Having said that, those have to be converted into installations, happy customers, reorders, more new customers. And so that is what we are watching. So the direct answer to your question is, year over year.
Tim Quillin - Analyst
Okay. And then a couple questions on the guidance. The midpoint of the guidance represents 6% revenue growth. And just trying to follow the trail of breadcrumbs through 2014 and I think your commentary suggests some momentum, especially on these gigabit networks. And so it didn't seem like a difficult comparison to last year's first quarter.

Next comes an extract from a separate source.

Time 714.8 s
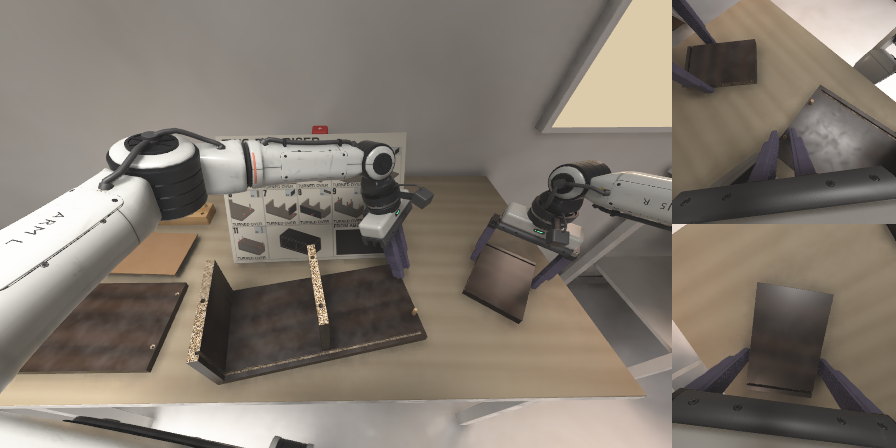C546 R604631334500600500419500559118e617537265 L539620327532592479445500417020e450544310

So maybe is that -- would you -- why is the growth not higher and would you expect that to accelerate through the year? And then the second question is on the operating expenses, which I think at the midpoint are up something like 15%, while revenue is up 6%. When will we see a little more leverage on OpEx? Thank you.
William Atkins - EVP, CFO
Okay. I will start with the answers and then I will pass the mic over to Carl. In terms of Q1, I mean, as we were careful to state when we went through our prepared remarks, Tim, Q1 is the hardest quarter to forecast.
And so while we remain optimistic about the prospects overall for our space, when it comes in the Q1, you just simply have got less visibility. But we have sufficient visibility to just call it as a quarter that is going to be higher than last year.
And to Carl's point about the overall take up, for example, of the GigaCenter, we are seeing customers take it into their networks to evaluate it, et cetera. But that doesn't translate immediately into large scale shipments of those units.
In terms of OpEx, ultimately, obviously, OpEx is a very important factor in the operating leverage -- the point that you have made. Revenue being the other factor that we are very focused on, which is why Carl was very careful to emphasize the word growth in his remarks. And on OpEx, what we are doing is we are basically investing in resources that are going to help position us for that growth in the future.
I don't know, Carl, if you want to comment on either one of those topics.
Carl Russo - President, CEO
Yes. The way I think about it is the following. If you look at Q4 this year over Q4 of last year, we saw 19% [revenue] (corrected by company after the call) growth and 14% growth in OpEx. With the seasonality of the business and what we are seeing as sort of an increasing return to that seasonality.
And as William commented in his remarks, this is the first year working through our new process and see what is going on, we are going to call Q1 at a revenue level that looks to us to be. Again, we are committed to our achieving what we set out to do. You wouldn't take OpEx down to get underneath that revenue number in first quarter, as I am sure you know.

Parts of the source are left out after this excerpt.